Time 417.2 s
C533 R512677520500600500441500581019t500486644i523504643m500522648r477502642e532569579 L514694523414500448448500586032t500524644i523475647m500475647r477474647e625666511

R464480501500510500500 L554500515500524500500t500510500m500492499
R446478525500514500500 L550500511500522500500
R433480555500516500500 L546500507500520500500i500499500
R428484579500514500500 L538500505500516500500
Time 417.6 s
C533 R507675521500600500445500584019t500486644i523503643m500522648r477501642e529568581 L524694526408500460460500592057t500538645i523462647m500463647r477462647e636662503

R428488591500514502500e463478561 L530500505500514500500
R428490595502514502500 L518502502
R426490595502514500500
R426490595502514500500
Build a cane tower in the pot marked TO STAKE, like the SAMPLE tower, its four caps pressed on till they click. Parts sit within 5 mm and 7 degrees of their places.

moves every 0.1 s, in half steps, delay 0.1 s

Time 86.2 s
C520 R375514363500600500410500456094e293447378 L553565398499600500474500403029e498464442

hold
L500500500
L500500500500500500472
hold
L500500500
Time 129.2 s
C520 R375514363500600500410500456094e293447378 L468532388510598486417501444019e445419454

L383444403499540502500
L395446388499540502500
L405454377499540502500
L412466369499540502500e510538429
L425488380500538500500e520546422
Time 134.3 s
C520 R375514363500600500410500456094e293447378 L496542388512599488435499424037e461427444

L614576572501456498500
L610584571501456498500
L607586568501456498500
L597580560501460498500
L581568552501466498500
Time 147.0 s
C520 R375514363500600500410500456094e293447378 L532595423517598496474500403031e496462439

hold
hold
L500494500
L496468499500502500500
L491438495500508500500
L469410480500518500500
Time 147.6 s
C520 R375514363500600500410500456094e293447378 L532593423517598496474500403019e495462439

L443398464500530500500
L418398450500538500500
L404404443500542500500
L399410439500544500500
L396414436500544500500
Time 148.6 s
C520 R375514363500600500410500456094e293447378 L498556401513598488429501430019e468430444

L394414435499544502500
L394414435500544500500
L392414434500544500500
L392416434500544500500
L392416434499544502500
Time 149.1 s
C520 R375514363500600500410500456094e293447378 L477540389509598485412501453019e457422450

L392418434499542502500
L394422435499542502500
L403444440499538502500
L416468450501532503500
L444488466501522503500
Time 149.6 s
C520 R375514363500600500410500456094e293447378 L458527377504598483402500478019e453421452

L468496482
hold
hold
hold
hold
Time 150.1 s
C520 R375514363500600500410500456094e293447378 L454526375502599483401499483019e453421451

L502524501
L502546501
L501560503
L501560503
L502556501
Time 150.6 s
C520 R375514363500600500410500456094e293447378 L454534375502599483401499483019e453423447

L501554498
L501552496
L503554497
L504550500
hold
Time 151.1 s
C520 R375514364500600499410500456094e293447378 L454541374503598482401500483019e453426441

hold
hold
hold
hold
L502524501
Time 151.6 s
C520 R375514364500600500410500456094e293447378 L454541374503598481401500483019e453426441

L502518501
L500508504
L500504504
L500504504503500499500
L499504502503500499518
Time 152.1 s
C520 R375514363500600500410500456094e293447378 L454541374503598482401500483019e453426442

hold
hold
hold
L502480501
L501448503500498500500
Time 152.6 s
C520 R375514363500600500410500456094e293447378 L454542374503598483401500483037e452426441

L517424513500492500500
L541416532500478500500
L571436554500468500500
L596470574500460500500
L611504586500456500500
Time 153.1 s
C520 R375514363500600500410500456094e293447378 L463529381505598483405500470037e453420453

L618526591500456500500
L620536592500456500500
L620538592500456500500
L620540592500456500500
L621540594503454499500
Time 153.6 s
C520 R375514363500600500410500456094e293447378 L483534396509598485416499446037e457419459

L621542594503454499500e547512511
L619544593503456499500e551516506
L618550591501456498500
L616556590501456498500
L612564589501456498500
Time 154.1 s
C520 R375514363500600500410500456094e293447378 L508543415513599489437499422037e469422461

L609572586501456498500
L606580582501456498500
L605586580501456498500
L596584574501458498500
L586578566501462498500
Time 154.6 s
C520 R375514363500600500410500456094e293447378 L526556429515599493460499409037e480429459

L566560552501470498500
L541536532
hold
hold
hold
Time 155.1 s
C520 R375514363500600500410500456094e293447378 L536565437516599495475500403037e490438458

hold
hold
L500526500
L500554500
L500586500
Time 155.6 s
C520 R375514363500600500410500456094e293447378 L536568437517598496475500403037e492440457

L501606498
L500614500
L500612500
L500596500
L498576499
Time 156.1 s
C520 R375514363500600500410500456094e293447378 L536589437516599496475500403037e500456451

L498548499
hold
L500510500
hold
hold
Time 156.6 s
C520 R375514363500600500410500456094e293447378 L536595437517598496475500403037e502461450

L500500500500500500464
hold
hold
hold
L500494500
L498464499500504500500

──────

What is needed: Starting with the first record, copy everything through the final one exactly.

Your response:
Time 417.2 s
C533 R512677520500600500441500581019t500486644i523504643m500522648r477502642e532569579 L514694523414500448448500586032t500524644i523475647m500475647r477474647e625666511

R464480501500510500500 L554500515500524500500t500510500m500492499
R446478525500514500500 L550500511500522500500
R433480555500516500500 L546500507500520500500i500499500
R428484579500514500500 L538500505500516500500
Time 417.6 s
C533 R507675521500600500445500584019t500486644i523503643m500522648r477501642e529568581 L524694526408500460460500592057t500538645i523462647m500463647r477462647e636662503

R428488591500514502500e463478561 L530500505500514500500
R428490595502514502500 L518502502
R426490595502514500500
R426490595502514500500
Build a cane tower in the pot marked TO STAKE, like the SAMPLE tower, its four caps pressed on till they click. Parts sit within 5 mm and 7 degrees of their places.

moves every 0.1 s, in half steps, delay 0.1 s

Time 86.2 s
C520 R375514363500600500410500456094e293447378 L553565398499600500474500403029e498464442

hold
L500500500
L500500500500500500472
hold
L500500500
Time 129.2 s
C520 R375514363500600500410500456094e293447378 L468532388510598486417501444019e445419454

L383444403499540502500
L395446388499540502500
L405454377499540502500
L412466369499540502500e510538429
L425488380500538500500e520546422
Time 134.3 s
C520 R375514363500600500410500456094e293447378 L496542388512599488435499424037e461427444

L614576572501456498500
L610584571501456498500
L607586568501456498500
L597580560501460498500
L581568552501466498500
Time 147.0 s
C520 R375514363500600500410500456094e293447378 L532595423517598496474500403031e496462439

hold
hold
L500494500
L496468499500502500500
L491438495500508500500
L469410480500518500500
Time 147.6 s
C520 R375514363500600500410500456094e293447378 L532593423517598496474500403019e495462439

L443398464500530500500
L418398450500538500500
L404404443500542500500
L399410439500544500500
L396414436500544500500
Time 148.6 s
C520 R375514363500600500410500456094e293447378 L498556401513598488429501430019e468430444

L394414435499544502500
L394414435500544500500
L392414434500544500500
L392416434500544500500
L392416434499544502500
Time 149.1 s
C520 R375514363500600500410500456094e293447378 L477540389509598485412501453019e457422450

L392418434499542502500
L394422435499542502500
L403444440499538502500
L416468450501532503500
L444488466501522503500
Time 149.6 s
C520 R375514363500600500410500456094e293447378 L458527377504598483402500478019e453421452

L468496482
hold
hold
hold
hold
Time 150.1 s
C520 R375514363500600500410500456094e293447378 L454526375502599483401499483019e453421451

L502524501
L502546501
L501560503
L501560503
L502556501
Time 150.6 s
C520 R375514363500600500410500456094e293447378 L454534375502599483401499483019e453423447

L501554498
L501552496
L503554497
L504550500
hold
Time 151.1 s
C520 R375514364500600499410500456094e293447378 L454541374503598482401500483019e453426441

hold
hold
hold
hold
L502524501
Time 151.6 s
C520 R375514364500600500410500456094e293447378 L454541374503598481401500483019e453426441

L502518501
L500508504
L500504504
L500504504503500499500
L499504502503500499518
Time 152.1 s
C520 R375514363500600500410500456094e293447378 L454541374503598482401500483019e453426442

hold
hold
hold
L502480501
L501448503500498500500
Time 152.6 s
C520 R375514363500600500410500456094e293447378 L454542374503598483401500483037e452426441

L517424513500492500500
L541416532500478500500
L571436554500468500500
L596470574500460500500
L611504586500456500500
Time 153.1 s
C520 R375514363500600500410500456094e293447378 L463529381505598483405500470037e453420453

L618526591500456500500
L620536592500456500500
L620538592500456500500
L620540592500456500500
L621540594503454499500
Time 153.6 s
C520 R375514363500600500410500456094e293447378 L483534396509598485416499446037e457419459

L621542594503454499500e547512511
L619544593503456499500e551516506
L618550591501456498500
L616556590501456498500
L612564589501456498500
Time 154.1 s
C520 R375514363500600500410500456094e293447378 L508543415513599489437499422037e469422461

L609572586501456498500
L606580582501456498500
L605586580501456498500
L596584574501458498500
L586578566501462498500
Time 154.6 s
C520 R375514363500600500410500456094e293447378 L526556429515599493460499409037e480429459

L566560552501470498500
L541536532
hold
hold
hold
Time 155.1 s
C520 R375514363500600500410500456094e293447378 L536565437516599495475500403037e490438458

hold
hold
L500526500
L500554500
L500586500
Time 155.6 s
C520 R375514363500600500410500456094e293447378 L536568437517598496475500403037e492440457

L501606498
L500614500
L500612500
L500596500
L498576499
Time 156.1 s
C520 R375514363500600500410500456094e293447378 L536589437516599496475500403037e500456451

L498548499
hold
L500510500
hold
hold
Time 156.6 s
C520 R375514363500600500410500456094e293447378 L536595437517598496475500403037e502461450

L500500500500500500464
hold
hold
hold
L500494500
L498464499500504500500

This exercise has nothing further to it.